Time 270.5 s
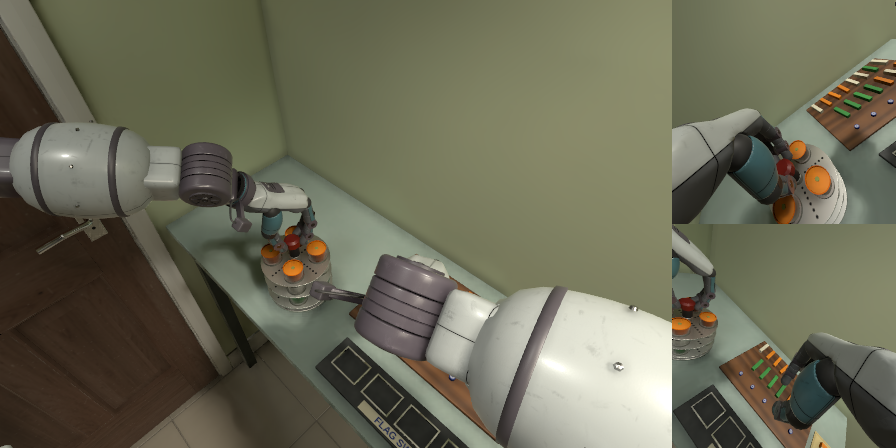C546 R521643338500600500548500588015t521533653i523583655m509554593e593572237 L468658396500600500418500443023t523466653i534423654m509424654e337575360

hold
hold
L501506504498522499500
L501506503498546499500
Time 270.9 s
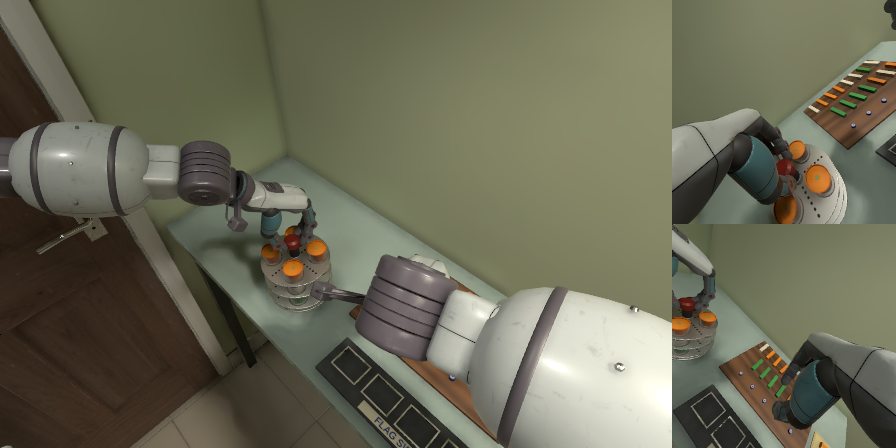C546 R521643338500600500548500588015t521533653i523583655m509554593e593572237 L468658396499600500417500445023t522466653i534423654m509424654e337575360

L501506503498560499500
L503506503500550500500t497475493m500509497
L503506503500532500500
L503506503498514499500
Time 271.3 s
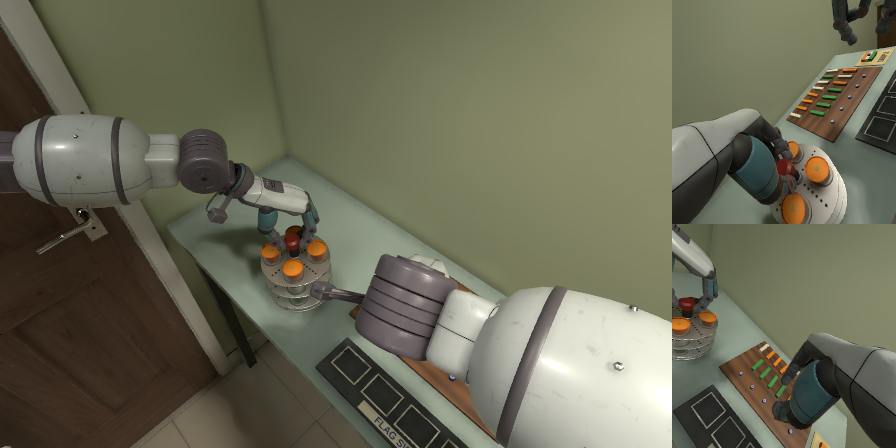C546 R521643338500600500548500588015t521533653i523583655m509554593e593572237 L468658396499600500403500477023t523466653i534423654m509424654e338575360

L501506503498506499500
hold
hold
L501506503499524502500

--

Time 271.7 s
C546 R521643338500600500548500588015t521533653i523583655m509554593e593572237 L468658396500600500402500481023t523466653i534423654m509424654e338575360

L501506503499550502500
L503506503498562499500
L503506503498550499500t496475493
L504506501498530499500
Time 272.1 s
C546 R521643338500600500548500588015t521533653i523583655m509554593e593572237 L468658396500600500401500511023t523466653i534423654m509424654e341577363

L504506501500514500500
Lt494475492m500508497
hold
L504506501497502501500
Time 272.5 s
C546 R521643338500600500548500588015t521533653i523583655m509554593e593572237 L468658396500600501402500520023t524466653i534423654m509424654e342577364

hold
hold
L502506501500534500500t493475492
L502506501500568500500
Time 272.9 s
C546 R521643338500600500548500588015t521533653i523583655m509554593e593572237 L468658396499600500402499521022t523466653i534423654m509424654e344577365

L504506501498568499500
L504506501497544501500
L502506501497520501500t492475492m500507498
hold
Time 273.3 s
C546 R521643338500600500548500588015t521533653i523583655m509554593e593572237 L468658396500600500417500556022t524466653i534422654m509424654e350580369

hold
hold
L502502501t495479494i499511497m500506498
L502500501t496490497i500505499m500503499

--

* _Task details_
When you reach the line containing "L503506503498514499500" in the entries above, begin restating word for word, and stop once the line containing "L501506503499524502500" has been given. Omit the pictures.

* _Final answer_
L503506503498514499500
Time 271.3 s
C546 R521643338500600500548500588015t521533653i523583655m509554593e593572237 L468658396499600500403500477023t523466653i534423654m509424654e338575360

L501506503498506499500
hold
hold
L501506503499524502500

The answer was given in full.